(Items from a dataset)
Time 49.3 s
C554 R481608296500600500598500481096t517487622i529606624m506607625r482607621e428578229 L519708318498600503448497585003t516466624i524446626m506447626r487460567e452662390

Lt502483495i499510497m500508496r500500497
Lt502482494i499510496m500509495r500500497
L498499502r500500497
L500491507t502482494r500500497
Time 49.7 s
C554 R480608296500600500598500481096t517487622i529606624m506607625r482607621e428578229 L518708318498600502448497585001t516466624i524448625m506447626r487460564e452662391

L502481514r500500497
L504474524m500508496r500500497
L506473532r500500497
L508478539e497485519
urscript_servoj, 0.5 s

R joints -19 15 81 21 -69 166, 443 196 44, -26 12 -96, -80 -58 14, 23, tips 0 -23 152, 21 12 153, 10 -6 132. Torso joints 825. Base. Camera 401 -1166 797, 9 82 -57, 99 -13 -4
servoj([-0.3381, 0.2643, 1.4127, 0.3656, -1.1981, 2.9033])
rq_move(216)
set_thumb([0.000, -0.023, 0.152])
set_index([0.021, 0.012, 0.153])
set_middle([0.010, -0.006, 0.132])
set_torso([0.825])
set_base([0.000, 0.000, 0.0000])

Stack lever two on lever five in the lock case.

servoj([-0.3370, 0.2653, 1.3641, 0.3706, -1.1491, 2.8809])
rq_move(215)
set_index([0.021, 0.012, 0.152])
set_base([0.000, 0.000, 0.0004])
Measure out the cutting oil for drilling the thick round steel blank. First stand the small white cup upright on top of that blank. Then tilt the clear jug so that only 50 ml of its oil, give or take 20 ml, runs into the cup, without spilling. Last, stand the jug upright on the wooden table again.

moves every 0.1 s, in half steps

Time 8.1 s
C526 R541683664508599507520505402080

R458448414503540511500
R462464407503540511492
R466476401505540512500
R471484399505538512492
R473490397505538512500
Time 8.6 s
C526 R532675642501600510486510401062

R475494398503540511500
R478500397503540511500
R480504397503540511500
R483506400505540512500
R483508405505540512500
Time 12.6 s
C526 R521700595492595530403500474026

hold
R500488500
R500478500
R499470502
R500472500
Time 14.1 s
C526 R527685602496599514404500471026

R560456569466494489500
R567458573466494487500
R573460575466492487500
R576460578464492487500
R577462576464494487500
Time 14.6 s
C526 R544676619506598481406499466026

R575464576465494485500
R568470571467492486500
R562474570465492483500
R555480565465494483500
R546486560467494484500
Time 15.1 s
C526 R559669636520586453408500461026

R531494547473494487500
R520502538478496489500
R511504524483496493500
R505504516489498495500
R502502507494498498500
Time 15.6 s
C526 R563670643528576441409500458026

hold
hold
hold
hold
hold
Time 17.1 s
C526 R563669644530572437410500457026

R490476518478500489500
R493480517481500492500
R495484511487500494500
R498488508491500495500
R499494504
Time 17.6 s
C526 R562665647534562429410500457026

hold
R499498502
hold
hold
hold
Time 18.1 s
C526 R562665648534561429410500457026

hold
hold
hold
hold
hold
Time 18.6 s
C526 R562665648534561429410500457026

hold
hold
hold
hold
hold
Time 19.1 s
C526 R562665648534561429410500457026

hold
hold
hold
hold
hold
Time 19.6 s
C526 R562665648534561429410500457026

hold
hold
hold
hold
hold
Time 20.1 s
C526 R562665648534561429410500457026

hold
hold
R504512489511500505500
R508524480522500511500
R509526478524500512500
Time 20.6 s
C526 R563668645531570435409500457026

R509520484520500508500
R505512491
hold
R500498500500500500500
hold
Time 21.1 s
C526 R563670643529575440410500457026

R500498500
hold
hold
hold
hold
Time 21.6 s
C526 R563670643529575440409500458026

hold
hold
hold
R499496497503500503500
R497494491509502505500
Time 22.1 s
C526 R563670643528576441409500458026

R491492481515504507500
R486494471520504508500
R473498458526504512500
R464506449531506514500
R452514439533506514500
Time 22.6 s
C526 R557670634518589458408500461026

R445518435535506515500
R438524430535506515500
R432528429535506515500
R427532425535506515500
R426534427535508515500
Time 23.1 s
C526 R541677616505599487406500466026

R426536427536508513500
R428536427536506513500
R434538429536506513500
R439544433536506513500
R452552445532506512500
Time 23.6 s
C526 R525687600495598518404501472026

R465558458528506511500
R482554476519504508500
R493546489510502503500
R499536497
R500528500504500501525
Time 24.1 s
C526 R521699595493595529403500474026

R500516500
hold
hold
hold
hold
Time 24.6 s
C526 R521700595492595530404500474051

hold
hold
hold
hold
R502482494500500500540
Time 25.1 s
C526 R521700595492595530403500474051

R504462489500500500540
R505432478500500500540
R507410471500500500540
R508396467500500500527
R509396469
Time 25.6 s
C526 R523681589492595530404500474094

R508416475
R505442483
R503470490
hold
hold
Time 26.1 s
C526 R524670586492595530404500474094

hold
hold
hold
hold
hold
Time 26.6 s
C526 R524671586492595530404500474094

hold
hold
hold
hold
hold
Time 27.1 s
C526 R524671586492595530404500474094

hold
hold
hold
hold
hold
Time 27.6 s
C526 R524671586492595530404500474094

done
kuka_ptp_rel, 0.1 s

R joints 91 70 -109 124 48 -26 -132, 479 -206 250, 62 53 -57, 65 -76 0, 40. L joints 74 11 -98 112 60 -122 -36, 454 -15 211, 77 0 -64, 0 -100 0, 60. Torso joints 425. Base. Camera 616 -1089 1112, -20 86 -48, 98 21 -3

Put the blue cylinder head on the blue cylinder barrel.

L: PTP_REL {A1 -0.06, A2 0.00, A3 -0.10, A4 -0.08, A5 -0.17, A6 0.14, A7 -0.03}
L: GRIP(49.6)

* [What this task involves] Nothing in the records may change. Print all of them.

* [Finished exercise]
Time 49.3 s
C554 R481608296500600500598500481096t517487622i529606624m506607625r482607621e428578229 L519708318498600503448497585003t516466624i524446626m506447626r487460567e452662390

Lt502483495i499510497m500508496r500500497
Lt502482494i499510496m500509495r500500497
L498499502r500500497
L500491507t502482494r500500497
Time 49.7 s
C554 R480608296500600500598500481096t517487622i529606624m506607625r482607621e428578229 L518708318498600502448497585001t516466624i524448625m506447626r487460564e452662391

L502481514r500500497
L504474524m500508496r500500497
L506473532r500500497
L508478539e497485519
urscript_servoj, 0.5 s

R joints -19 15 81 21 -69 166, 443 196 44, -26 12 -96, -80 -58 14, 23, tips 0 -23 152, 21 12 153, 10 -6 132. Torso joints 825. Base. Camera 401 -1166 797, 9 82 -57, 99 -13 -4
servoj([-0.3381, 0.2643, 1.4127, 0.3656, -1.1981, 2.9033])
rq_move(216)
set_thumb([0.000, -0.023, 0.152])
set_index([0.021, 0.012, 0.153])
set_middle([0.010, -0.006, 0.132])
set_torso([0.825])
set_base([0.000, 0.000, 0.0000])

Stack lever two on lever five in the lock case.

servoj([-0.3370, 0.2653, 1.3641, 0.3706, -1.1491, 2.8809])
rq_move(215)
set_index([0.021, 0.012, 0.152])
set_base([0.000, 0.000, 0.0004])
Measure out the cutting oil for drilling the thick round steel blank. First stand the small white cup upright on top of that blank. Then tilt the clear jug so that only 50 ml of its oil, give or take 20 ml, runs into the cup, without spilling. Last, stand the jug upright on the wooden table again.

moves every 0.1 s, in half steps

Time 8.1 s
C526 R541683664508599507520505402080

R458448414503540511500
R462464407503540511492
R466476401505540512500
R471484399505538512492
R473490397505538512500
Time 8.6 s
C526 R532675642501600510486510401062

R475494398503540511500
R478500397503540511500
R480504397503540511500
R483506400505540512500
R483508405505540512500
Time 12.6 s
C526 R521700595492595530403500474026

hold
R500488500
R500478500
R499470502
R500472500
Time 14.1 s
C526 R527685602496599514404500471026

R560456569466494489500
R567458573466494487500
R573460575466492487500
R576460578464492487500
R577462576464494487500
Time 14.6 s
C526 R544676619506598481406499466026

R575464576465494485500
R568470571467492486500
R562474570465492483500
R555480565465494483500
R546486560467494484500
Time 15.1 s
C526 R559669636520586453408500461026

R531494547473494487500
R520502538478496489500
R511504524483496493500
R505504516489498495500
R502502507494498498500
Time 15.6 s
C526 R563670643528576441409500458026

hold
hold
hold
hold
hold
Time 17.1 s
C526 R563669644530572437410500457026

R490476518478500489500
R493480517481500492500
R495484511487500494500
R498488508491500495500
R499494504
Time 17.6 s
C526 R562665647534562429410500457026

hold
R499498502
hold
hold
hold
Time 18.1 s
C526 R562665648534561429410500457026

hold
hold
hold
hold
hold
Time 18.6 s
C526 R562665648534561429410500457026

hold
hold
hold
hold
hold
Time 19.1 s
C526 R562665648534561429410500457026

hold
hold
hold
hold
hold
Time 19.6 s
C526 R562665648534561429410500457026

hold
hold
hold
hold
hold
Time 20.1 s
C526 R562665648534561429410500457026

hold
hold
R504512489511500505500
R508524480522500511500
R509526478524500512500
Time 20.6 s
C526 R563668645531570435409500457026

R509520484520500508500
R505512491
hold
R500498500500500500500
hold
Time 21.1 s
C526 R563670643529575440410500457026

R500498500
hold
hold
hold
hold
Time 21.6 s
C526 R563670643529575440409500458026

hold
hold
hold
R499496497503500503500
R497494491509502505500
Time 22.1 s
C526 R563670643528576441409500458026

R491492481515504507500
R486494471520504508500
R473498458526504512500
R464506449531506514500
R452514439533506514500
Time 22.6 s
C526 R557670634518589458408500461026

R445518435535506515500
R438524430535506515500
R432528429535506515500
R427532425535506515500
R426534427535508515500
Time 23.1 s
C526 R541677616505599487406500466026

R426536427536508513500
R428536427536506513500
R434538429536506513500
R439544433536506513500
R452552445532506512500
Time 23.6 s
C526 R525687600495598518404501472026

R465558458528506511500
R482554476519504508500
R493546489510502503500
R499536497
R500528500504500501525
Time 24.1 s
C526 R521699595493595529403500474026

R500516500
hold
hold
hold
hold
Time 24.6 s
C526 R521700595492595530404500474051

hold
hold
hold
hold
R502482494500500500540
Time 25.1 s
C526 R521700595492595530403500474051

R504462489500500500540
R505432478500500500540
R507410471500500500540
R508396467500500500527
R509396469
Time 25.6 s
C526 R523681589492595530404500474094

R508416475
R505442483
R503470490
hold
hold
Time 26.1 s
C526 R524670586492595530404500474094

hold
hold
hold
hold
hold
Time 26.6 s
C526 R524671586492595530404500474094

hold
hold
hold
hold
hold
Time 27.1 s
C526 R524671586492595530404500474094

hold
hold
hold
hold
hold
Time 27.6 s
C526 R524671586492595530404500474094

done
kuka_ptp_rel, 0.1 s

R joints 91 70 -109 124 48 -26 -132, 479 -206 250, 62 53 -57, 65 -76 0, 40. L joints 74 11 -98 112 60 -122 -36, 454 -15 211, 77 0 -64, 0 -100 0, 60. Torso joints 425. Base. Camera 616 -1089 1112, -20 86 -48, 98 21 -3

Put the blue cylinder head on the blue cylinder barrel.

L: PTP_REL {A1 -0.06, A2 0.00, A3 -0.10, A4 -0.08, A5 -0.17, A6 0.14, A7 -0.03}
L: GRIP(49.6)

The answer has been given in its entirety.